Between kissing and breathing, Aurora suggested they get married, and between kissing back and breathing, Prince Charming agreed. This is the best day of my life, he thought. Stuff like this never happens in real life!
And so, the kingdoms of Borealis and Whetherportsendale were joined by the marriage of Princess Aurora and Prince Charming. And they all lived happily ever after(12).
THE END
(1)The presence, however, wasn't a truly dark presence. Years of misunderstanding had turned the perception of said presence into an evil presence. The presence, however, wasn't evil, just incredibly good at its job.
(2)Though prophecy never really pays well and there is the occasional threat of being stoned or burned at the stake. In short, not a common profession.
(3)It was her first day on the job. It was set as a training day, but birth has a sneaky tendency to be unscheduled. She delivered the baby, but not without receiving mental scarring. It was she who, stark raving mad, set events in motion that started the famous Chicago fire hundreds of years in advance
(4)They actually were, but the smarter townsfolk were able to suppress the urge when the guards threatened them with sharp and pointy spears.
(5)It really wasn't Morticus' fault. He didn't actually prophecy that one, just thought a bit too hard on the matter.

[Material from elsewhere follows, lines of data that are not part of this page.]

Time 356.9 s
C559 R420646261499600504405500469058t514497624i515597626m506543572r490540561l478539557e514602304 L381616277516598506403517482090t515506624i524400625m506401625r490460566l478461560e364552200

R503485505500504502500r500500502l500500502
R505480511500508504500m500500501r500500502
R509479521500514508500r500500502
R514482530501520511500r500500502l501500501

(6)Now, I'm not dumb but I can't understand why she looks like a woman but talks like a man, but that's Lola for you.
(7)There actually was a reason. Maleficent had a horrible childhood. People made fun of her horns and her evilly green skin and her affinity for evil. It made her grumpy and cynical and psychopathic as she grew up, and has had a thing for ruining childhoods.
(8)It was such a shame that no young man in the kingdom had ever experienced the feeling before.
(9)The name Charming was coincidentally an accident. Childbirth puts a bit of a strain on the mother, so when Charming's mother's midwife asked for the name to put on the birth decree, Charming's mother accidentally said Charming instead of Charlie. Also, by complete coincidence, the same mistake has occurred hundreds of times. It made for very confusing situations at Prince conventions.
(10)Every heroic manly prince had them. It told them what to kill and what to woo.
(11)One of the drawbacks of being a prince is the horrible Hero Puns.
(12)Which is not exactly true. Though Queen Aurora and King Charming were passionate and claimed the title of Most Passionate Despots of All Time, they weren't necessarily good rulers. They went on a passionate military campaign to conquer the world, got as far as France, Poland, Sweden, and Eastern Russia when the insane Russian winter drove them back. Not even their steaming hot love for one another could melt the ice, and they were defeated soon afterwards. The prophecy was indeed fulfilled, and Aurora and Charming did lived happily, but they died horrible painful deaths. The Ever After part of the traditional ending is very rarely true.